I have acrimony, they told me (which is also normal. I have more pain than acrimony. My mind is a storehouse of pain, a vast, invisible reservoir of sorrows as deep as I am old, waiting always to be tapped and set flowing by memory. I can discharge acrimony. I can only experience pain).

There are times when I am attacked from within by such acrimonious enmity toward people I like who have suffered serious personal tragedies or business failure that if something (or someone else) inside me were to give voice to the infamous words that leap to mind, I would be put away and reviled, with no possibility ever of absolution or apology. (The tragedies of people who are not close to me move me distantly, if at all.)

'Good for you! It serves you right!' I want to sneer.

(I want to spit.)

I'm afraid sometimes I might. (I have sat at tables with men I've known a long time and have wanted to touch their hand.)

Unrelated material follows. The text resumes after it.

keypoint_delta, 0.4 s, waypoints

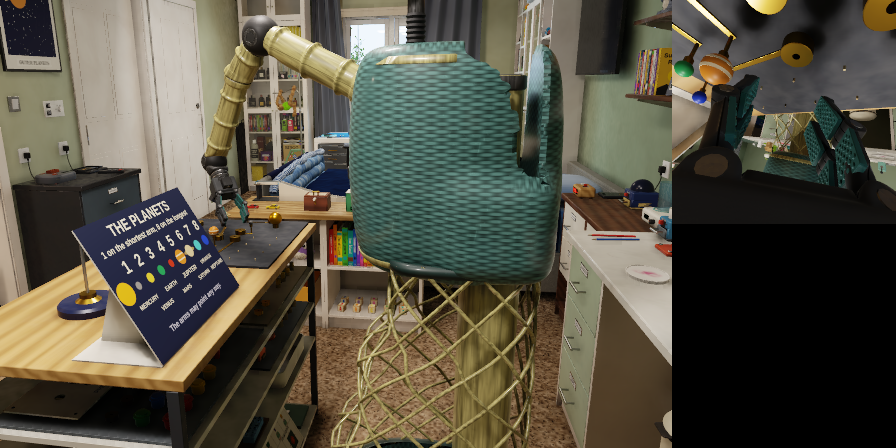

It's not I who wants to kick Kagle in the leg. New people are hatching inside my head always, whether I want them to or not, and become permanent residents the moment I take note of them. We are often at cross purposes. They have time. They have time to work without interruption at whatever it is they came there to do, and they saunter away with great self-possession into darknesses I've not been able to penetrate. They weave back and forth in droves through a labyrinth whose tunnels I've never seen. I have a small cemetery there lying on a diagonal with orderly rows of identical headstones, an image left by a photograph, perhaps, or the reduction of one actually seen long ago. People may be buried there. Every once in a while startled three-dimensional thoughts, fancies, or series of new old recollections go flying across my mind like flocks of sparrows and disappear in unlit underground holes. I can summon them back when I want to if I can remember to make the effort, but only one at a time. The man who wants to make me kick Kagle in the leg is a worldly, relaxed fellow with black silk socks and a gray pinstripe suit. He's a man about my own age with neatly trimmed white hair. He is little, of course; he has to be to fit inside. (Even all those sinister and gigantic ogres who've been menacing me in my nightmares all my life have been small; it's just that I am so much smaller.) He seems to know his way about the stone passageways of my brain much better than I do, for he reappears in different settings, often reading a newspaper with one ankle crossed comfortably over his knee, biding his time. He thinks he's got more time than I have. (He hasn't.) I think there's a sauna, for many of the more affluent, better-bred occupants of my thoughts seem the type that likes to scorch itself leisurely after playing squash. I suspect there's a homosexual haunt located somewhere secret. Tiny shops are all about at which wicked contraband is exchanged by grimy, unshaven men who know how. Grimy, unshaven men expose themselves to me and to children of both sexes and go unpunished. All crimes go unpunished.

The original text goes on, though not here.